Question: Why is Martha Stewart's insider trading only bad because it is prohibited? I thought that capitalism needed a free and open market with multiple buyers and sellers or else the market function itself would be in danger; buyers and sellers could not trust it. Insider trading destroys that market function and seems therefore bad in itself.

Answer: First, Martha Stewart was not convicted of insider trading. She was convicted of lying to federal law-enforcement agents. However, the underlying reason for her prosecution was an accusation of insider trading.

The whole episode was a disgraceful abuse of governmental authority.

Martha Stewart

Now, here is an Objectivist view of insider trading laws:

It is considered "insider trading" when a person with access to internal information of a firm uses that information to profit in the marketplace before the information is made public.

Does insider trading interfere with the free market? In the broad sense, what traders and arbitrageurs do is act on private information to make money in a public market. It is a truism of financial economics that if two parties are trading solely for the sake of profit, then each of them acts on the assumption that he knows something the other one does not. In fact, the act of trading reveals that there is private information that someone thinks bears on the trade.

(Now, in actual markets, people trade for many reasons besides expected profit maximization in the traded asset. They sell for liquidity, or to pay out retirement savings, or to make a big purchase like buying a home, for example. So some trades would take place even in the absence of private information.)

In the broad sense, then the market exists to allow people with private knowledge to trade. The idea that there must be a "level playing field" in the financial marketplace, or "equal opportunity" for the ignorant, irrational, or mis-informed, contradicts the purpose of the market. Truthful information is expensive to obtain; as no one has the right to the fruits of another's labor, no one has the right to demand the product of one person's research and judgment for free. In this sense, insider trader laws are unjust. In acting on the best information she could learn, Martha Stewart was simply acting as a rational trader. If our laws truly reflected respect for laissez-faire capitalism, traders like Stewart could never be prosecuted.
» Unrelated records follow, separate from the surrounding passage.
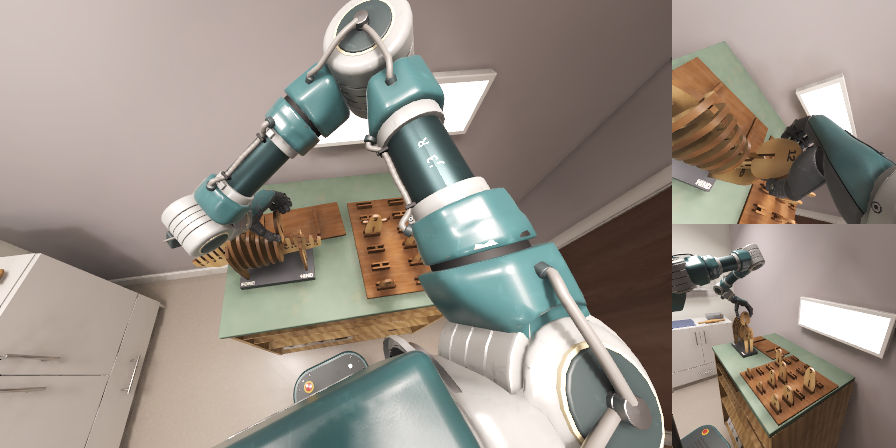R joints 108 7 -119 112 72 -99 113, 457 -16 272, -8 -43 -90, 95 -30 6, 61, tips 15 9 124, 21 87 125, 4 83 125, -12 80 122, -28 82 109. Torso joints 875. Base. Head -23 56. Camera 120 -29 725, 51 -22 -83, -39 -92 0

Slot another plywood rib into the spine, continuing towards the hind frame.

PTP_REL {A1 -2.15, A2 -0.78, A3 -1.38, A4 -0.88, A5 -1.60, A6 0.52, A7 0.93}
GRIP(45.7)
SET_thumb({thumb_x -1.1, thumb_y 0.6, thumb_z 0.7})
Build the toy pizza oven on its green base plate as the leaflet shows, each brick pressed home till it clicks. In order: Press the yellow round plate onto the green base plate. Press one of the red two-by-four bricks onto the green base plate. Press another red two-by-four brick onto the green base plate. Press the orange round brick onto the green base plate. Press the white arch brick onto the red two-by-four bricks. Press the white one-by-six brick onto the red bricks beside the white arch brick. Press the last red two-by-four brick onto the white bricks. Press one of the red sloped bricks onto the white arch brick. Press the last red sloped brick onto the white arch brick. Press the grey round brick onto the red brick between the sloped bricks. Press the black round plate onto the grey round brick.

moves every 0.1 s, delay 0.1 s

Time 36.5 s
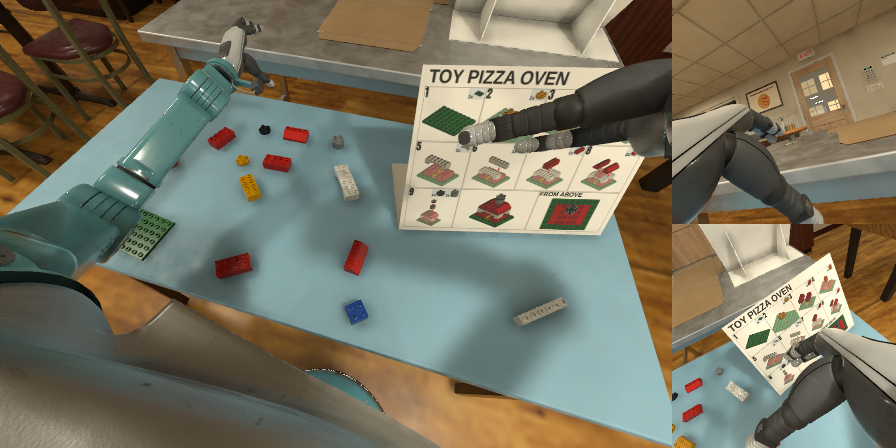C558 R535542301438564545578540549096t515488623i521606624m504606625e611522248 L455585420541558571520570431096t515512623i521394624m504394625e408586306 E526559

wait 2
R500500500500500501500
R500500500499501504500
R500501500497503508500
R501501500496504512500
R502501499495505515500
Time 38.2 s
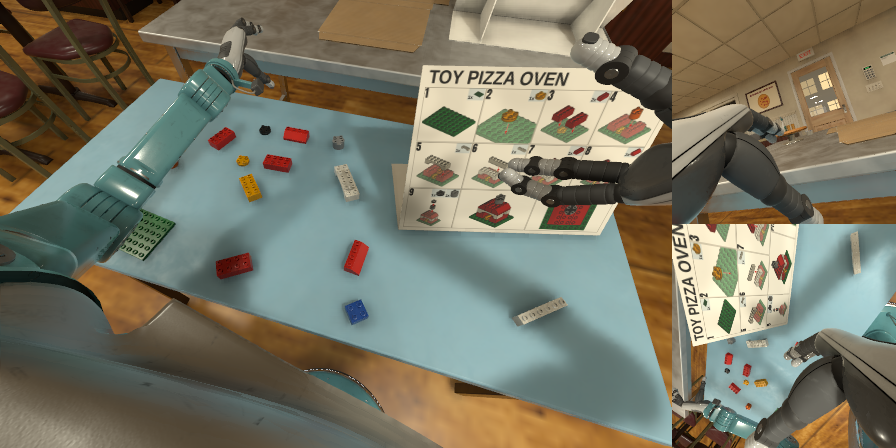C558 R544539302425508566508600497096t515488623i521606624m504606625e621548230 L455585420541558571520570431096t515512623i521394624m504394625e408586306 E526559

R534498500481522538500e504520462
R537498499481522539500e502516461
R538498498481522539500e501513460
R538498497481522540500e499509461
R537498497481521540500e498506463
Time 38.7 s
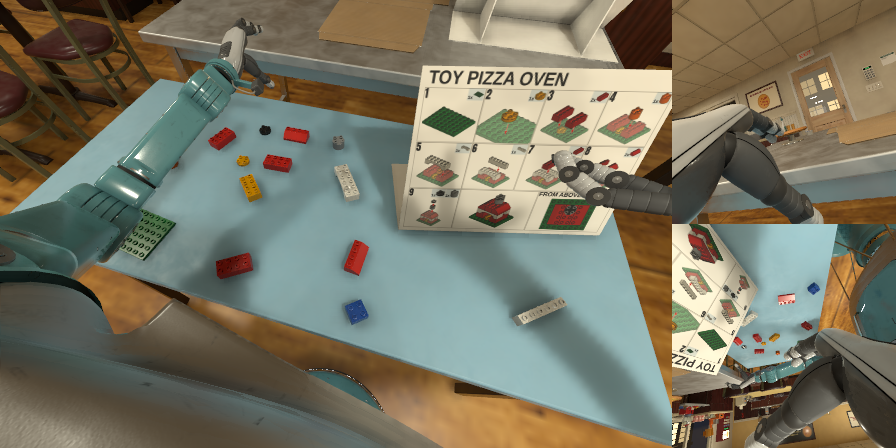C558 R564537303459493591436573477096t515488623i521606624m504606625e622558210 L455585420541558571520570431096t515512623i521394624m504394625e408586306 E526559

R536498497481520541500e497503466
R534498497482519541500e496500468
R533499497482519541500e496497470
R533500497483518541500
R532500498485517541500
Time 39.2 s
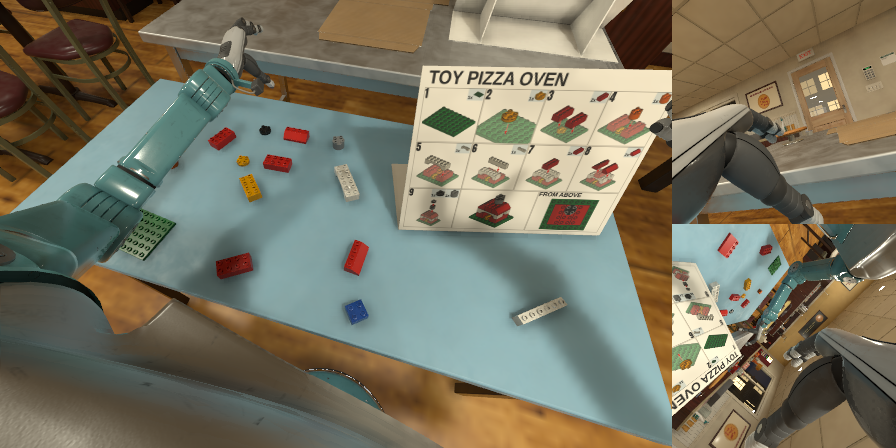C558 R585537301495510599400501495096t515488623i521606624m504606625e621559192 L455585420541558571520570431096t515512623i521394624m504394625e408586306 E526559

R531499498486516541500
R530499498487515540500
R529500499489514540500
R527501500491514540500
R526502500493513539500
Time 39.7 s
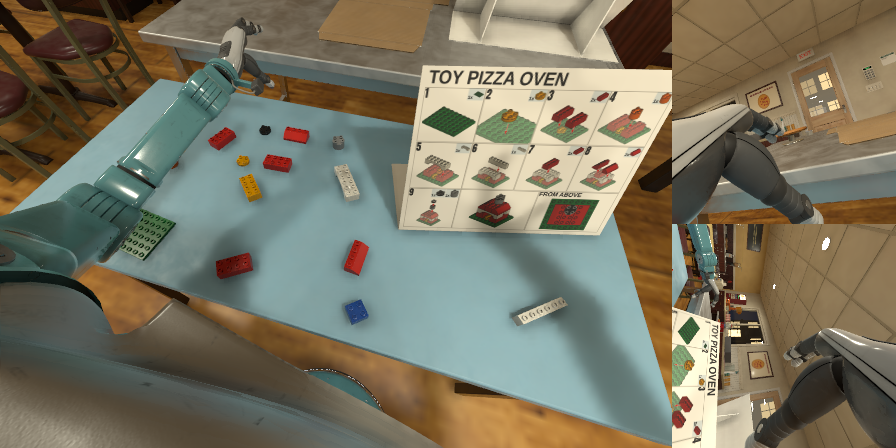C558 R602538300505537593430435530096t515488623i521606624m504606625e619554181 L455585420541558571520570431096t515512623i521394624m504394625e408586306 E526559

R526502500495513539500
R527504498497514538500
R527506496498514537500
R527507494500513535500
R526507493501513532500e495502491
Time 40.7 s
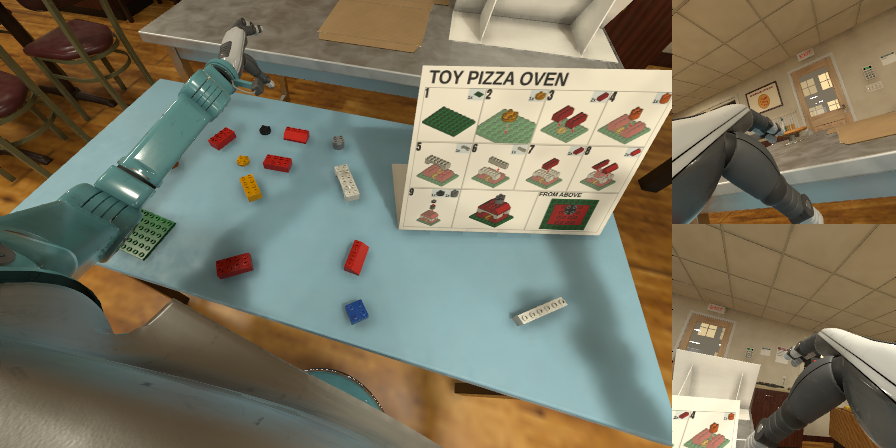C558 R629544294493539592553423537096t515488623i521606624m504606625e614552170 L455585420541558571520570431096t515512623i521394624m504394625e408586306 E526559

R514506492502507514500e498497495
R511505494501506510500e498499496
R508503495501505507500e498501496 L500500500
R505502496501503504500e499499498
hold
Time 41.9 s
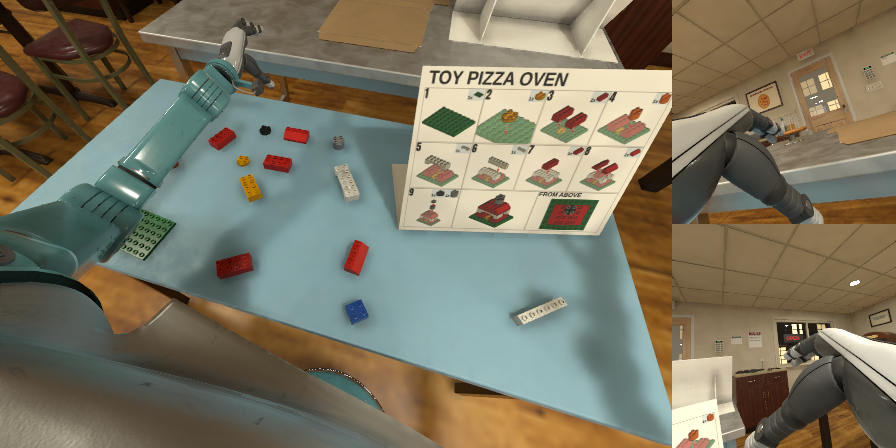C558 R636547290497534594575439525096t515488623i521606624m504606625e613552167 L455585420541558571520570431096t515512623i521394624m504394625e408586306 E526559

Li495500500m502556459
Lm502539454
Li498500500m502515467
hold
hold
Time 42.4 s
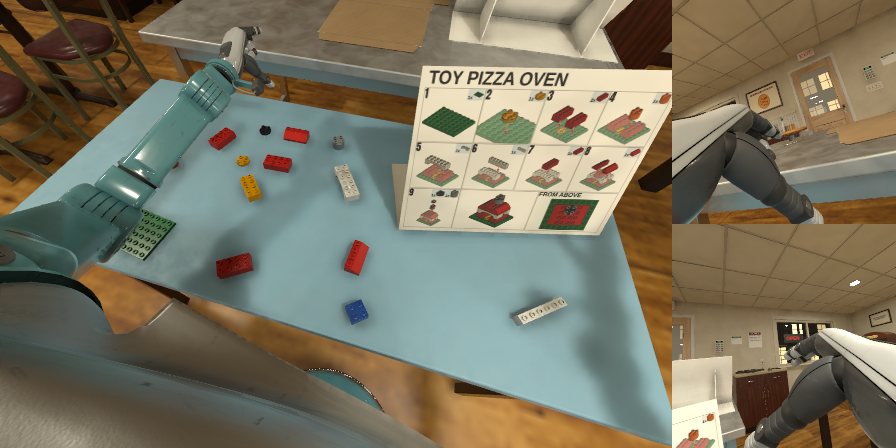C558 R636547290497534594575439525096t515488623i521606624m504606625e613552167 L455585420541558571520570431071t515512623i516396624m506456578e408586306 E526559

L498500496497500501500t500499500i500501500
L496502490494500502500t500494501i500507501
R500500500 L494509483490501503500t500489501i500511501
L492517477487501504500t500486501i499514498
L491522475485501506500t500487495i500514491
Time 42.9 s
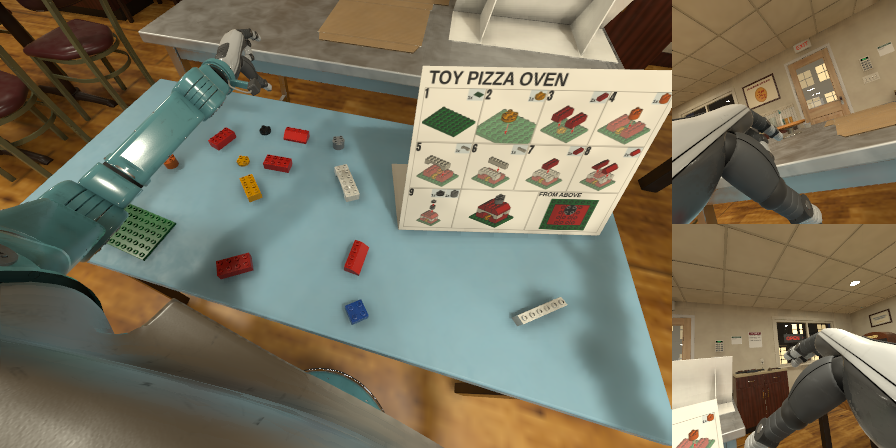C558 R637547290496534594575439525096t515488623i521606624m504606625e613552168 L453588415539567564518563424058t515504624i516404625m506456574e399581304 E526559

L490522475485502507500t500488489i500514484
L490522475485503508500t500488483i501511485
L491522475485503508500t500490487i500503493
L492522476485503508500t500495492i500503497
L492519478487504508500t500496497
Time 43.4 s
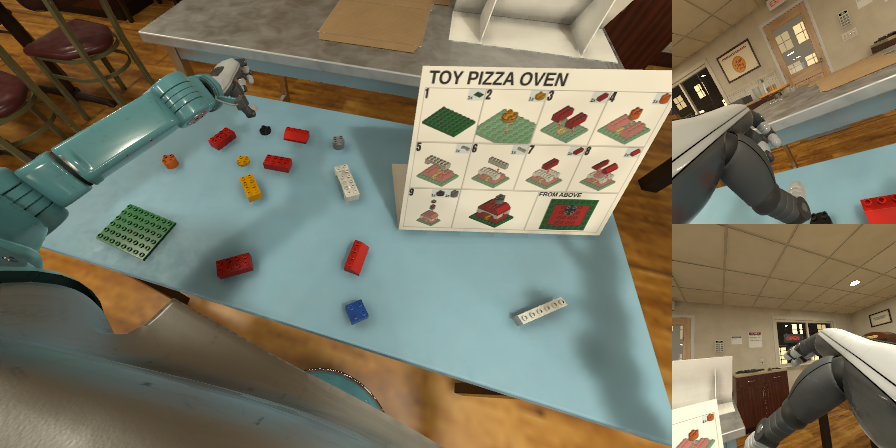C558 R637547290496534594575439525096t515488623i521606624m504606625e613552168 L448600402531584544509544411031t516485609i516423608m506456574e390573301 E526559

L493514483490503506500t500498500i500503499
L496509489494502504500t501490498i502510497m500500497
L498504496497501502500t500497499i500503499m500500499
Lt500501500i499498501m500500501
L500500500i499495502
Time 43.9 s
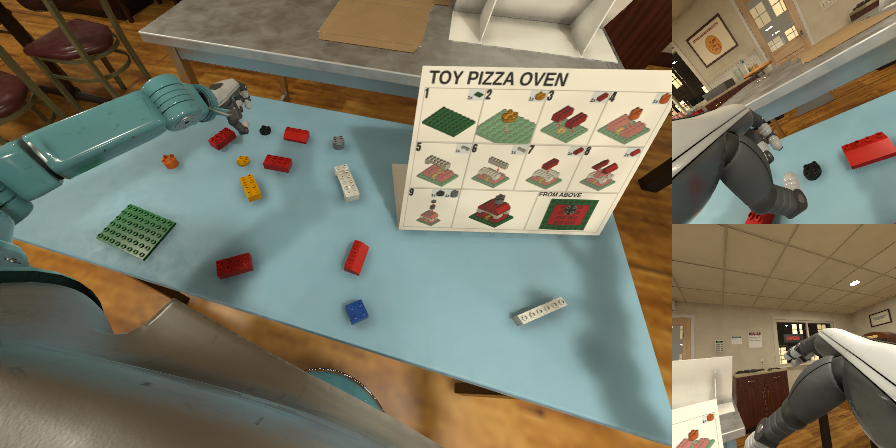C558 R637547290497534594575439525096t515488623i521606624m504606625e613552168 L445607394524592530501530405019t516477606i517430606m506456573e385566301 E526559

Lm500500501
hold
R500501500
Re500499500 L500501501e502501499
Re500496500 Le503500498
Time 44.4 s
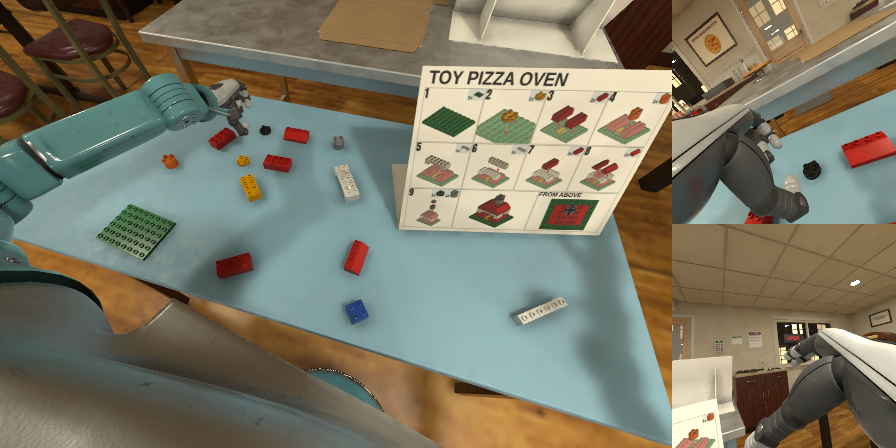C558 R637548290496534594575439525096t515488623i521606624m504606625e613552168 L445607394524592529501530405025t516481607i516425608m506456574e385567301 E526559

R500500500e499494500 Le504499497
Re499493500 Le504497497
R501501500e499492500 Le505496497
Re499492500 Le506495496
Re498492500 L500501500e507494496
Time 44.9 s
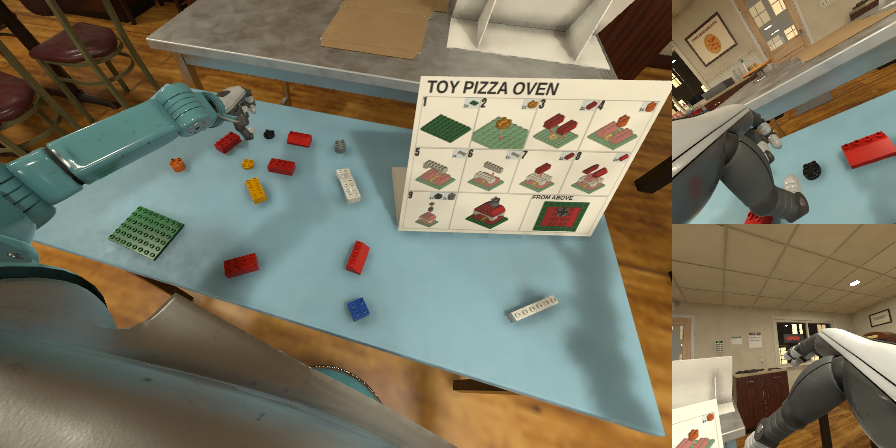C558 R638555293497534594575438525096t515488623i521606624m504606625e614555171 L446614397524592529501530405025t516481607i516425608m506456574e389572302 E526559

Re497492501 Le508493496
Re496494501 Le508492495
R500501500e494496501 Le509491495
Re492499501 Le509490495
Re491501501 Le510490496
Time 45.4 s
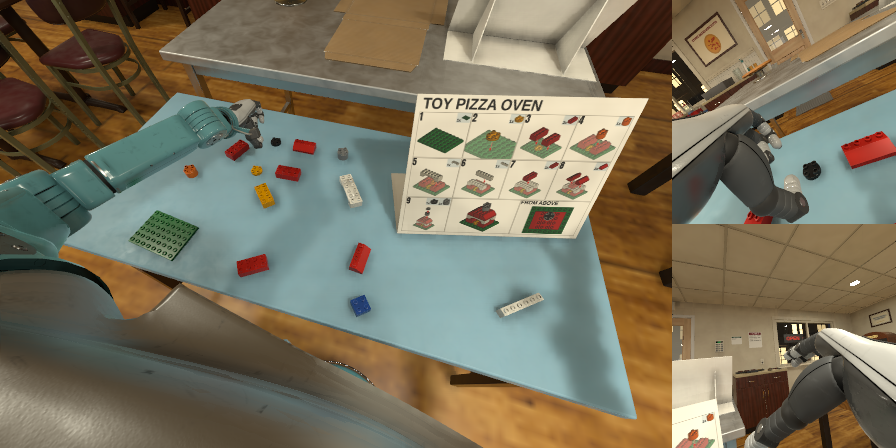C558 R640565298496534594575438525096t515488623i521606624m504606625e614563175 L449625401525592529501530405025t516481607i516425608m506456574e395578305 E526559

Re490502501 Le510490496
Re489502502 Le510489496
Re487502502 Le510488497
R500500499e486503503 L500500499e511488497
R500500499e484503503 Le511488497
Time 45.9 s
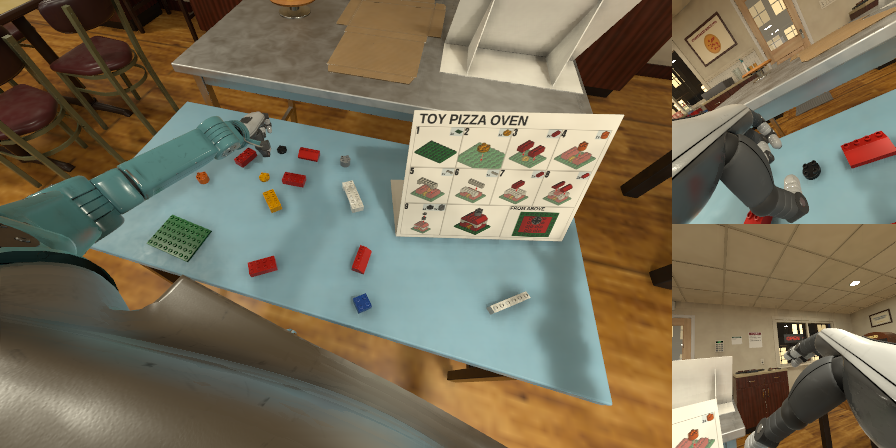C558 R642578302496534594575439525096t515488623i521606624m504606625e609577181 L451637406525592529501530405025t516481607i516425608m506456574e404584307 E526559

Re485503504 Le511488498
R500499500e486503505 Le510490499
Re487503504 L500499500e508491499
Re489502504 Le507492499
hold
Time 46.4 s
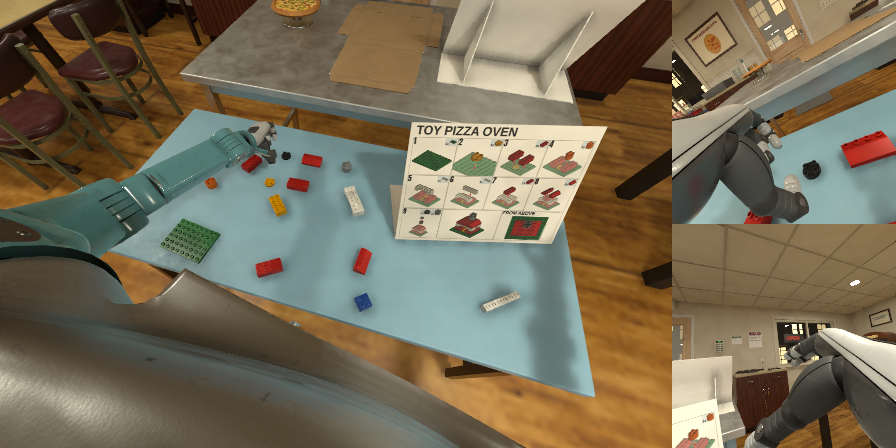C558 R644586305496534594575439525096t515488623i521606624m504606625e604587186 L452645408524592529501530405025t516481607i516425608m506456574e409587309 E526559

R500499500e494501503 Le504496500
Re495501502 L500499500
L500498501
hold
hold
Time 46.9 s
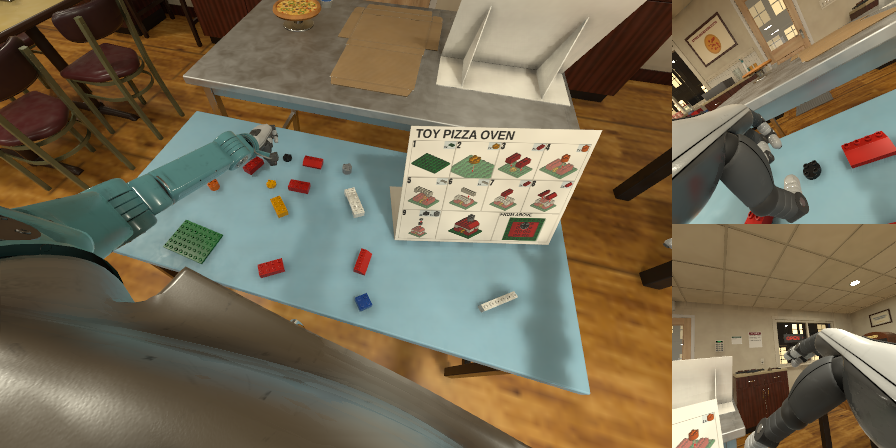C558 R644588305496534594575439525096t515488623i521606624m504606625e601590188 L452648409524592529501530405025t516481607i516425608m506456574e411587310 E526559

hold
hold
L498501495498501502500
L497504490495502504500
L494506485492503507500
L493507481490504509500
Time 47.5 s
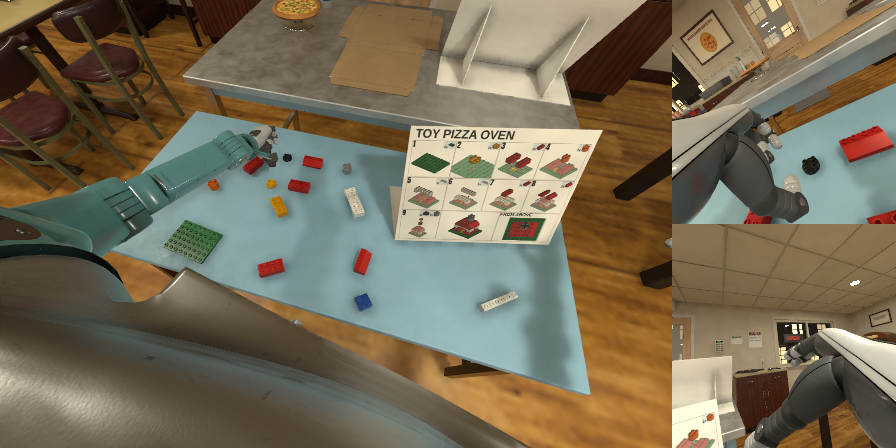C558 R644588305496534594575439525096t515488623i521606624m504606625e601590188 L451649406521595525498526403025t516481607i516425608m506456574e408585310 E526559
Martha Stewart was not, however, alleged to be the "insider" in her case.

The insider was Sam Waksal, the CEO of Imclone Systems. Because Imclone is a publicly traded joint-stock company, the legal obligations of Waksal were quite different from those of Stewart. Even under laissez-faire, an employee would have fiduciary and contractual responsibilities to his firm. Under laissez-faire, those responsibilities would probably not be defined by statute, but would depend on the contracts of the particular firms. But since joint-stock investors count on the ability to trade their securities easily, they would have good reason to endorse something like the information-publishing requirements that the SEC and corporation law currently place on public corporations. There would probably be uniform contracts for corporations. The owners of Imclone would have had every right to sue Waksal for violation of contract and failure to fulfill his fiduciary obligations.